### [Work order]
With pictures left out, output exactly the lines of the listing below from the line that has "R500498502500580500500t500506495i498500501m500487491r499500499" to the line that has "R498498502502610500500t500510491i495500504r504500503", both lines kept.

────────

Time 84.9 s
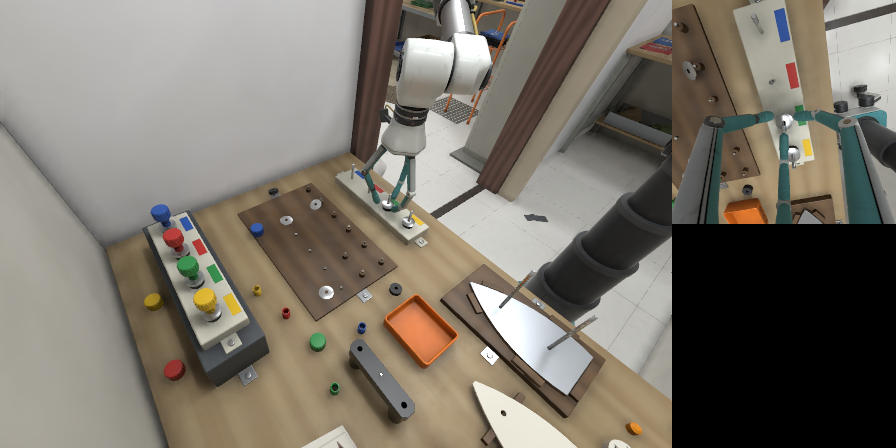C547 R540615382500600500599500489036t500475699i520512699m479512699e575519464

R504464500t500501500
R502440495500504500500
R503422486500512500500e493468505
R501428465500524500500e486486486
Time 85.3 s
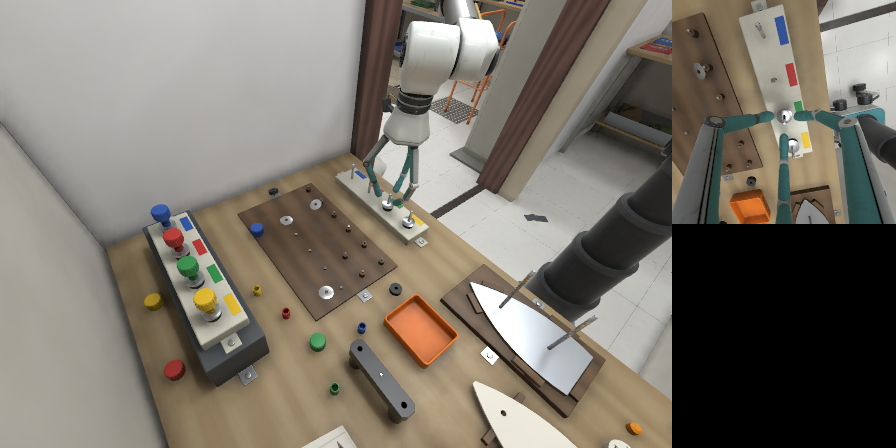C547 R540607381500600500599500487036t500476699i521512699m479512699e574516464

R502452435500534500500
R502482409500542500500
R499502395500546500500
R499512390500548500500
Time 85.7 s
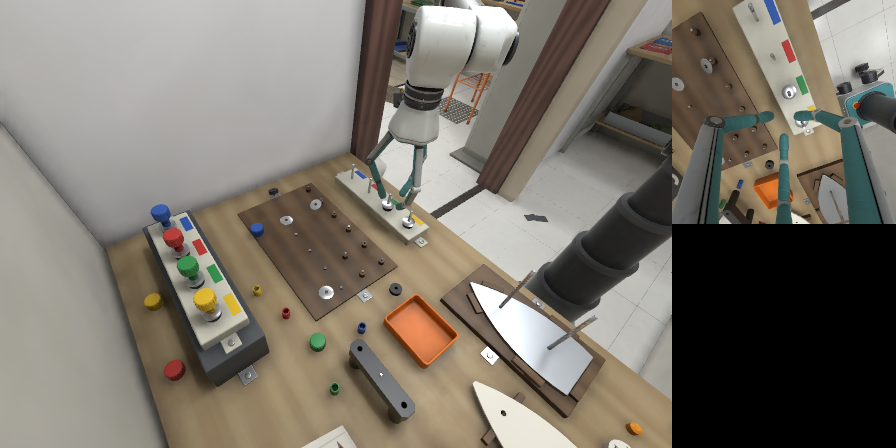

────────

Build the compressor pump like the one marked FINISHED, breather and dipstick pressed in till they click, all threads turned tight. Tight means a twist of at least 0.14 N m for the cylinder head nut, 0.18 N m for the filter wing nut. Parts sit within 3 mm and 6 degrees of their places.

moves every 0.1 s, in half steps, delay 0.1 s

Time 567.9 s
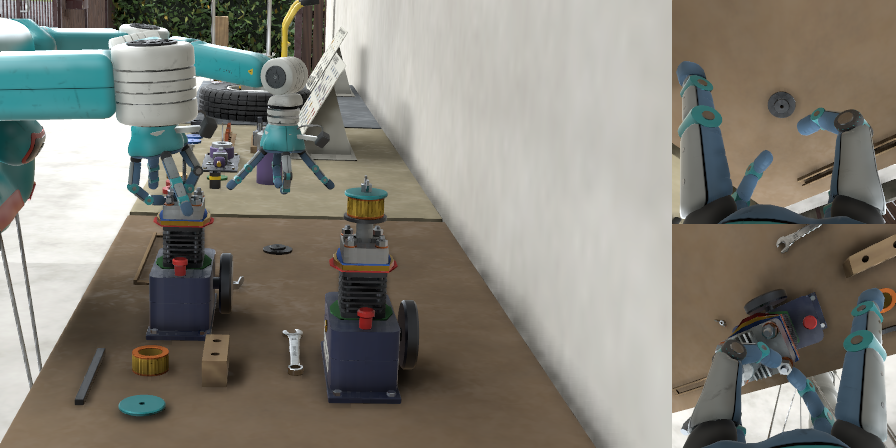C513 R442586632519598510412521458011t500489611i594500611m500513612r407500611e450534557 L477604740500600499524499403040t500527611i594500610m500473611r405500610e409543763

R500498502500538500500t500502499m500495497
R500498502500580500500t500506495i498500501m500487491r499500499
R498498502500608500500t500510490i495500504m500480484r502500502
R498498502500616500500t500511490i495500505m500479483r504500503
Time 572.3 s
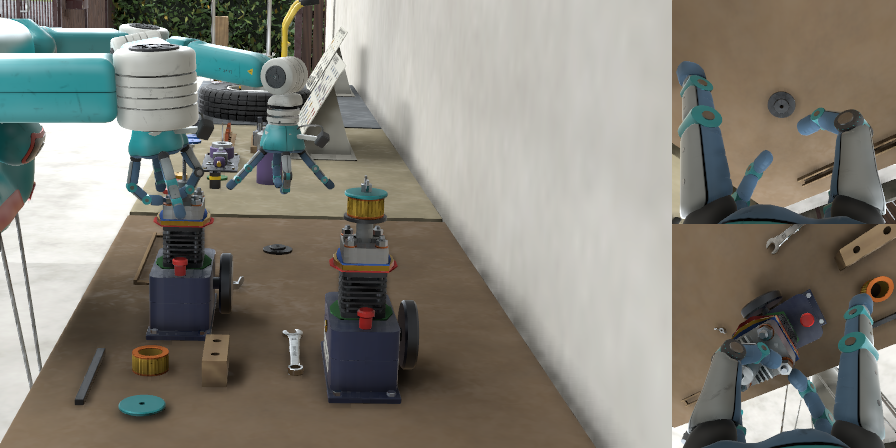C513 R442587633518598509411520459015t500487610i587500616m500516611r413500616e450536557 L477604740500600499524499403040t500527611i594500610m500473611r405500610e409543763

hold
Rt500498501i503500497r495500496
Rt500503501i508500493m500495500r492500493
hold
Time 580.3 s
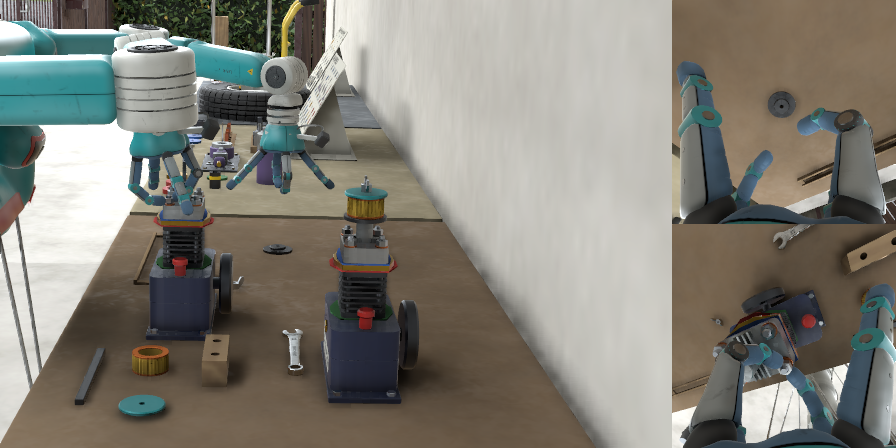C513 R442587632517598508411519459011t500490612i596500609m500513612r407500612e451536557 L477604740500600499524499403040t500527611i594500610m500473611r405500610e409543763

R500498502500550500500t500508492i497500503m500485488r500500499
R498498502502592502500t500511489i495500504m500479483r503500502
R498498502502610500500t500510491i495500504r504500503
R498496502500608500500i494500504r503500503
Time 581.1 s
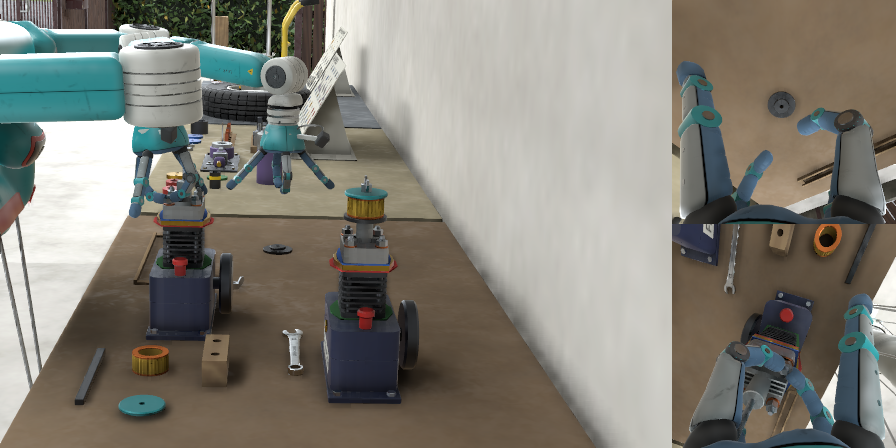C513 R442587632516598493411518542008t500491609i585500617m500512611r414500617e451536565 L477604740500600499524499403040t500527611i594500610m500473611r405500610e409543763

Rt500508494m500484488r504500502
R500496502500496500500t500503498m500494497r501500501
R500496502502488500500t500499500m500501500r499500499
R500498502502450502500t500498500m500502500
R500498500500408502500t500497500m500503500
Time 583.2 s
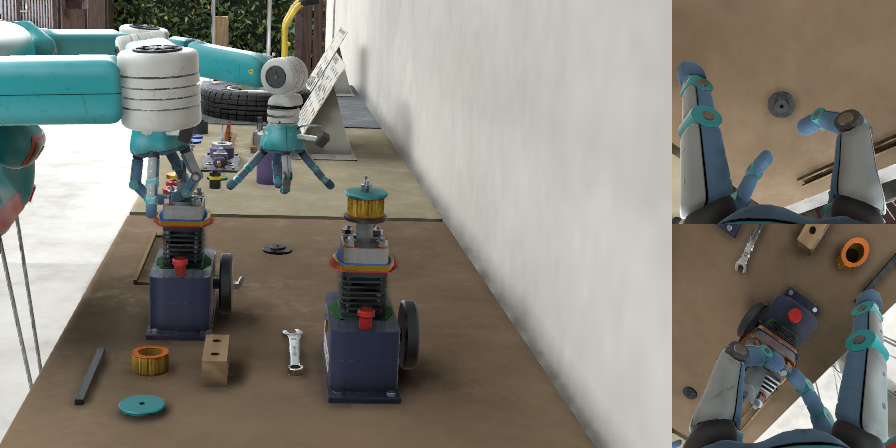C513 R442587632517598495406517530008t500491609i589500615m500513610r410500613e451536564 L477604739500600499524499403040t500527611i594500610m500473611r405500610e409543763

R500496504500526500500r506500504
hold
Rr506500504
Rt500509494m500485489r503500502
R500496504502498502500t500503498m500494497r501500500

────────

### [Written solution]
R500498502500580500500t500506495i498500501m500487491r499500499
R498498502500608500500t500510490i495500504m500480484r502500502
R498498502500616500500t500511490i495500505m500479483r504500503
Time 572.3 s
C513 R442587633518598509411520459015t500487610i587500616m500516611r413500616e450536557 L477604740500600499524499403040t500527611i594500610m500473611r405500610e409543763

hold
Rt500498501i503500497r495500496
Rt500503501i508500493m500495500r492500493
hold
Time 580.3 s
C513 R442587632517598508411519459011t500490612i596500609m500513612r407500612e451536557 L477604740500600499524499403040t500527611i594500610m500473611r405500610e409543763

R500498502500550500500t500508492i497500503m500485488r500500499
R498498502502592502500t500511489i495500504m500479483r503500502
R498498502502610500500t500510491i495500504r504500503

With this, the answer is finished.